Taken together, these experiments could rule out the three simpler models as viable accounts of human visual learning, but they were insufficient to distinguish between the AL and the BCL. Although the BCL provided a substantially better quantitative fit to these data than the AL (BCL: r = 0.88, P < 0.0002, AL: r = 0.74, P < 0.01, across n = 12 different tests; see also SI Appendix, SI Figs. 5A and 6), there was no strong qualitative difference between them in predicting human behavior in these experiments.
To be able to make a qualitative distinction between the BCL and the AL, we capitalized on a crucial prediction that the BCL made and that stood in stark contrast with that derived from conventionally accepted theories, which assume that learning proceeds by computing pair-wise associations between elements (AL). The BCL, but not the AL, should be able to extract the constituent chunks of visual scenes even if pair-wise statistics between shapes contain no relevant information about chunk identity. To test this prediction, we designed an experiment that contained two groups of four shapes in which both the first- and second-order statistics between shapes were made identical (Fig. 3A). However, the shapes in one of the groups were always shown as triplet combos, whereas the shapes in the other group were shown individually (and occasionally all four of them were presented together). Consistent with the BCL, humans successfully learned to distinguish between triplets constructed from the elements of the two groups, whereas the AL was not able to make this distinction (Fig. 3B; see also SI Appendix, SI Figs. 5 and 6). Specifically, although both the BCL and the AL recognized triplets from the first group of four against mixture triplets (Fig. 3B Left), the AL, but not the BCL, also falsely recognized triplets from the second group of four (Fig. 3B Center), and the BCL but not the AL distinguished between triplets from the two groups in a direct comparison (Fig. 3B Right). This double dissociation between the BCL and the AL was also reflected in their ability to predict human performance levels in the last experiment after fitting them to all previous data (BCL: r = 0.92, P < 0.006; AL: r = −0.23, P > 0.65, across the n = 4 new test conditions; see also SI Appendix, SI Figs. 5A and 6). Thus, not only does the BCL capture human performance qualitatively better than the AL, but also it does so with a parameter-free fit of the empirical data from our final experiment.
Discussion
The present series of computational analyses and empirical findings extend previous Bayesian ideal observer analyses (29, 30) that have provided valuable insights into sensory and perceptual processing, to the domain of learning at the level of perception. Earlier work has demonstrated that humans are adapted to the environmental statistics, and they draw near-optimal perceptual inferences when faced with internal or external sources of uncertainty (31–34). However, because the learning demands of these studies were limited, the optimality of the learning process itself in such perceptual domains has not previously been addressed. Our results suggest that human chunk learning is remarkably close to optimal, especially given that participants did not become consciously aware of the existence of the combos, let alone their identities.

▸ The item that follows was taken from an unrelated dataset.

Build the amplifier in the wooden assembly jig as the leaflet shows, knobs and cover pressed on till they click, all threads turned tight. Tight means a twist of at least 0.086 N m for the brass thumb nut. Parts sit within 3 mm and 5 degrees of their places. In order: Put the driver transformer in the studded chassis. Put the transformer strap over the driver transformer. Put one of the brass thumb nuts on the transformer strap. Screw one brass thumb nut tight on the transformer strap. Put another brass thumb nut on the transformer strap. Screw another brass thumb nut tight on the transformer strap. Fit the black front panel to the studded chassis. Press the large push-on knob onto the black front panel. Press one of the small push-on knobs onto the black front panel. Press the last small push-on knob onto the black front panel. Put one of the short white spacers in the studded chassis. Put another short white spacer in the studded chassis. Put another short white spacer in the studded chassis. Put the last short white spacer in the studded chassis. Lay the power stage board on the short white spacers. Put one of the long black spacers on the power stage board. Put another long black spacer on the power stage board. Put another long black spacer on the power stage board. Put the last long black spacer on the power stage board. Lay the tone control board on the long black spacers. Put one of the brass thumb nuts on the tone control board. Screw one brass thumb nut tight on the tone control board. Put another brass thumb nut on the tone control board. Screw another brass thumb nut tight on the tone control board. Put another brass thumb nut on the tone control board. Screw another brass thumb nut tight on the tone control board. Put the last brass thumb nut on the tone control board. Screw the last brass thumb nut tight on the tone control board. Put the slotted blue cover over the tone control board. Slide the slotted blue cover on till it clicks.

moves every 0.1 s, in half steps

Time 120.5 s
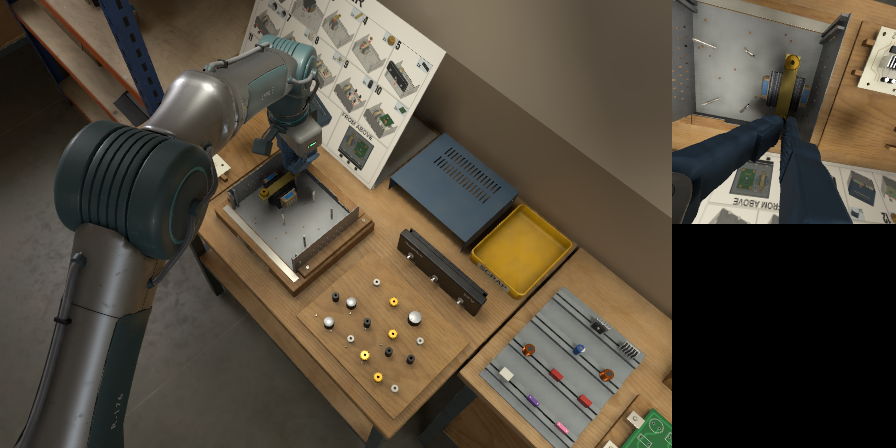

Our results also have implications for the distinction between statistical and rule learning. Statistical learning has been characterized as focusing on transitional or conditional probabilities that can be used to extract segments and simple chunks from the input (26) but are insufficient for learning more complex structures. In contrast, rule learning has been postulated as a qualitatively different mechanism that can capture abstract structural properties of the input that are inaccessible to any statistical learning mechanism (10, 19). Although particular details of the BCL were clearly motivated by the specific visual pattern-learning experiments we used to test our theory or by mathematical tractability, we expect its two fundamental computational principles have domain-general significance: formulating chunks as hidden variables of the environment and using Bayesian model comparison to select from alternative inventories of chunks. Thus, our results raise the possibility that, for the formation of chunks even outside the domain of vision, rule learning is merely a higher-order example of extracting hidden variables (latent structures) from a complex set of inputs in a way close to being statistically optimal. As a result, the distinction between statistical and rule learning disappears when both are considered from the perspective of Bayesian model comparison.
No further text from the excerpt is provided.